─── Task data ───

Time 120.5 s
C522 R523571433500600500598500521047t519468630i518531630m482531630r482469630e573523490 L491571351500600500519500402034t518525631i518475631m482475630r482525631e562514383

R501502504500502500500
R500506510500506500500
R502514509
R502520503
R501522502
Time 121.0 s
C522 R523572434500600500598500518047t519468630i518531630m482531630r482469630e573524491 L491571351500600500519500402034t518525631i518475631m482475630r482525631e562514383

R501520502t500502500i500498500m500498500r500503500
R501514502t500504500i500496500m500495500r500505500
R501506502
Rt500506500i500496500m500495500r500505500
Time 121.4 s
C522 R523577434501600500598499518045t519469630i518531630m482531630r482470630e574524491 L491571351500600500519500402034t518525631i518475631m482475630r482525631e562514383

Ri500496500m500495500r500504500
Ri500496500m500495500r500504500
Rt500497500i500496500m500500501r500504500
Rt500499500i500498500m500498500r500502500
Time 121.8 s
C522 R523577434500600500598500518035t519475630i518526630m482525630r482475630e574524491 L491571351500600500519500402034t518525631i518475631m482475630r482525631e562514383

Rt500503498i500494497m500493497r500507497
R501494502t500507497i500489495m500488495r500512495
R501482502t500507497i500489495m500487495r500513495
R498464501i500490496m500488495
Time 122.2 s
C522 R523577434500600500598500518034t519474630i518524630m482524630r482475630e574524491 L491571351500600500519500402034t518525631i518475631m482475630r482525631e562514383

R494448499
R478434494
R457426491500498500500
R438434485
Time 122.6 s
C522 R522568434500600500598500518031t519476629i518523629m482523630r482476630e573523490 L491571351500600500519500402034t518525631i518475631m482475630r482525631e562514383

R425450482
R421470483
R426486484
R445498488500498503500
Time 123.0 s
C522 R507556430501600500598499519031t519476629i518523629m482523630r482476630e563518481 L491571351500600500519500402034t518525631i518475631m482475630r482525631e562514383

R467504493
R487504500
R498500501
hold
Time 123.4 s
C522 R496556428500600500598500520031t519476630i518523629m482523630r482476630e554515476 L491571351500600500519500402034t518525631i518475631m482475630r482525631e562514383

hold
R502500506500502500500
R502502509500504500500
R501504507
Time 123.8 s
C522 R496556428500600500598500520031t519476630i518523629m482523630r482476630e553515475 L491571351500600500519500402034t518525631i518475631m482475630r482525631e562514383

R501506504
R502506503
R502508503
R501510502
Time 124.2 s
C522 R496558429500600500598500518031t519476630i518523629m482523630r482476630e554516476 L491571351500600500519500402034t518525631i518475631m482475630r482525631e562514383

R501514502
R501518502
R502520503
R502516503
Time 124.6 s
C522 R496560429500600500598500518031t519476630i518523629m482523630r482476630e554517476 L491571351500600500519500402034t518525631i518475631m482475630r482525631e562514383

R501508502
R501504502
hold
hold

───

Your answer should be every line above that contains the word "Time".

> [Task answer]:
Time 120.5 s
Time 121.0 s
Time 121.4 s
Time 121.8 s
Time 122.2 s
Time 122.6 s
Time 123.0 s
Time 123.4 s
Time 123.8 s
Time 124.2 s
Time 124.6 s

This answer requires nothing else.